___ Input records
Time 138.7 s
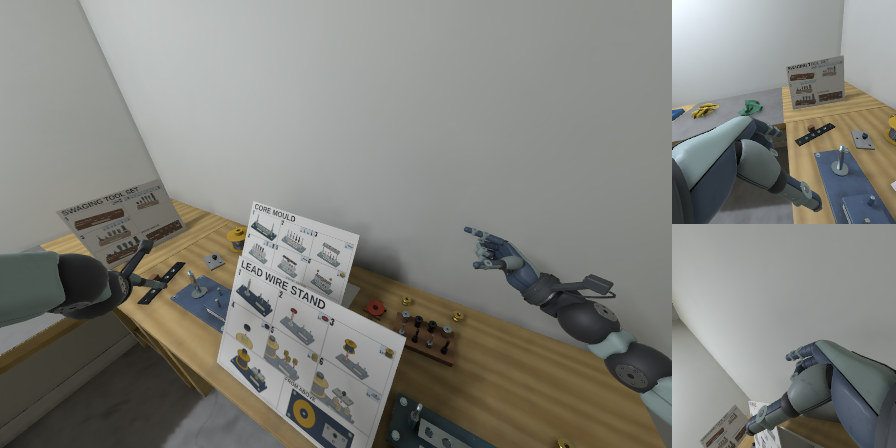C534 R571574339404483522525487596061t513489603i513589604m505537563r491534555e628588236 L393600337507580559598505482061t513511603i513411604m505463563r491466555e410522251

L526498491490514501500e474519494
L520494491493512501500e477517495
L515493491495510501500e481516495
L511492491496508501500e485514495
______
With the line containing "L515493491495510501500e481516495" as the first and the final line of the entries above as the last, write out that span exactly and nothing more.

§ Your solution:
L515493491495510501500e481516495
L511492491496508501500e485514495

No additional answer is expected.